The Indian markets are expected to open lower amid weak global trends and escalating tensions in the Middle East. GIFT Nifty also indicates a gap-down start, trading at 23,282 with a discount of 48 points from its previous Nifty futures close.
The Sensex rose 394.50 points or 0.54% to close at 73,918.76, while the Nifty 50 advanced 119.10 points or 0.52% to settle at 23,242.10.
The Indian rupee opened lower by 19 paise at Rs. 95.54 per dollar on Wednesday compared to the previous close of Rs. 95.35.
Foreign investors net sold shares worth Rs. 4,566 crore, while domestic institutional investors net bought shares worth Rs. 6,159 crore on June 9.
The Sensex formed a small red candle on the daily chart, with a reversal formation seen near 73,500.
“The 73,500 level will act as a key support zone for day traders. As long as the market trades above this level, a pullback is likely to continue, potentially moving towards 74,500-74,700 on the upside. On the flip side, a decline below 73,500 could weaken the uptrend. Below this level, traders may prefer to exit long positions,” Shrikant Chouhan, Head of Equity Research at Kotak Securities.
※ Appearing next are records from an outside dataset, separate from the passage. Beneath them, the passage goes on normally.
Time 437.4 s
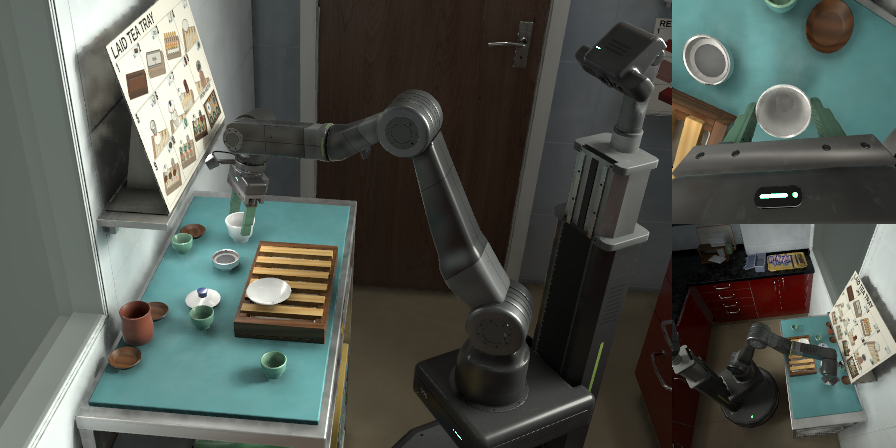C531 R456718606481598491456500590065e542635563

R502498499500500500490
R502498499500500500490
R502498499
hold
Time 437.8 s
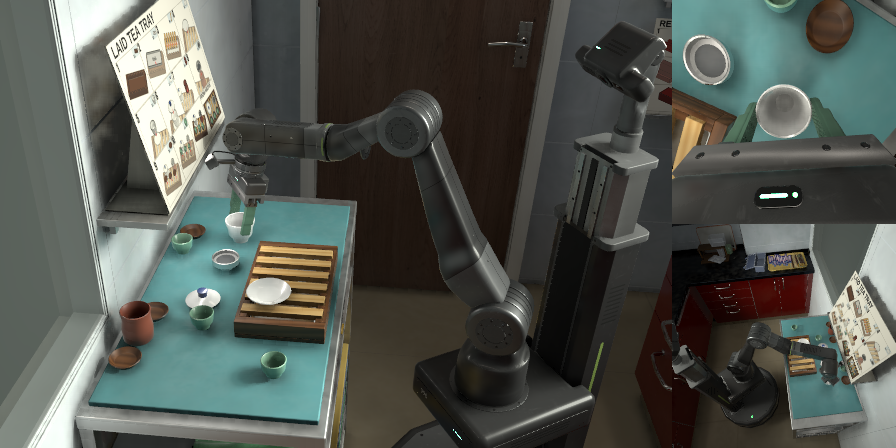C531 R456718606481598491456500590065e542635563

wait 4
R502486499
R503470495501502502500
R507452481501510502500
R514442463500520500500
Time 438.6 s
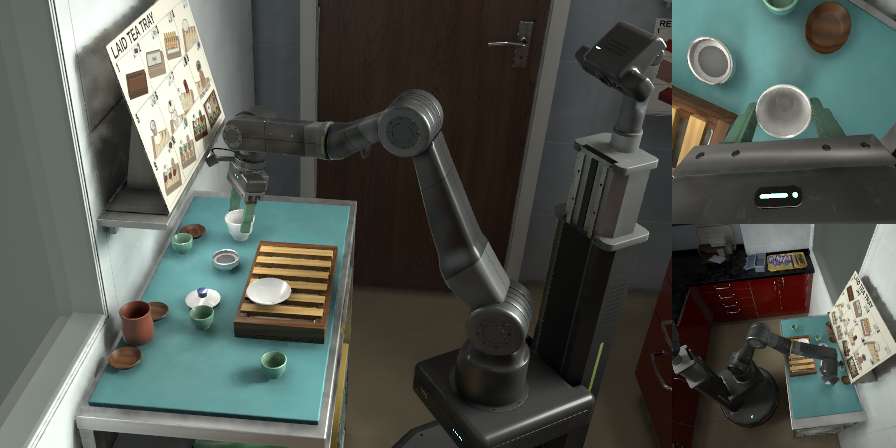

Nifty 50 in the daily chart formed a bullish hammer-like candle with a small real body and a long lower shadow, highlighting signs of reversal and buying demand emerging from the key support area of 23,000-23,200.
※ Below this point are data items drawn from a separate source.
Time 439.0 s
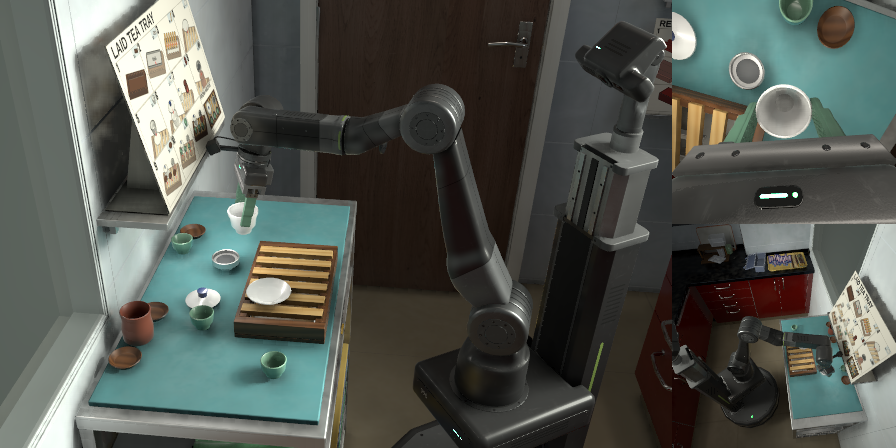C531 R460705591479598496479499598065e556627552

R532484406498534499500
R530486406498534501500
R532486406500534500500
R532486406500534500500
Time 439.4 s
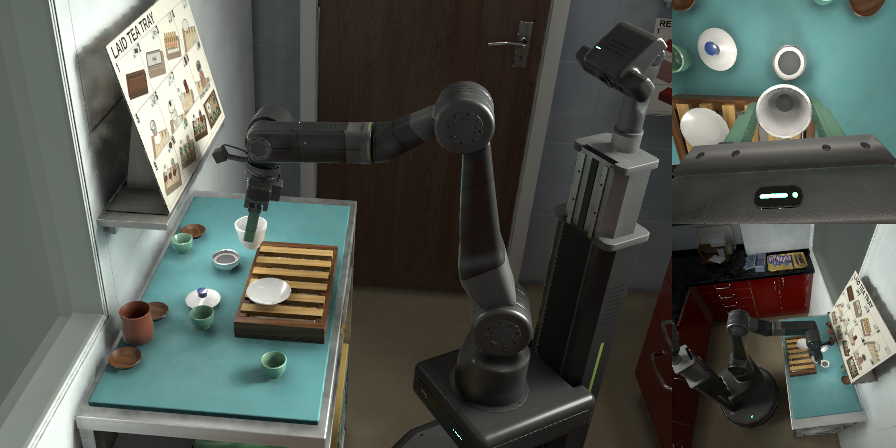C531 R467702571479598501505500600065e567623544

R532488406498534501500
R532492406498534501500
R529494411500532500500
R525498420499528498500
"Going ahead, Index holding above Monday's low (23,070) will keep the pullback trend intact and open gradual upside towards 23,500-23,550 levels in the coming sessions, being the confluence of the 20-day EMA and the last Tuesday high," said Bajaj Broking Research while commenting on the market scenario.
On broader support levels, analysts noted, "Nifty has key support at 23,000-23,100 being the confluence of the 61.8% retracement of the previous pullback (22,182-24,601) and lower band of the falling channel."
Also Read: US Stock Market Today: Wall Street Rises as Chip Stocks Rebound and Middle East Tensions Ease
On Tuesday, Bank Nifty gained 1,130.75 points or 2.09% to settle at 55,194.50 and gave a breakout from a Symmetrical Triangle pattern on the daily chart. The index formed a sizeable bullish candle
"Immediate resistance for the index is placed at 55,500-55,600 levels, which is the neckline for the double-bottom pattern. A breakout and close above these levels will signal a further up move towards 56,500 levels. Failing to do so will signal consolidation in the broader range of 55,600-54,000. Immediate support for the index is placed around 54000-53800 levels, being the current week's low," explained Bajaj Broking Research.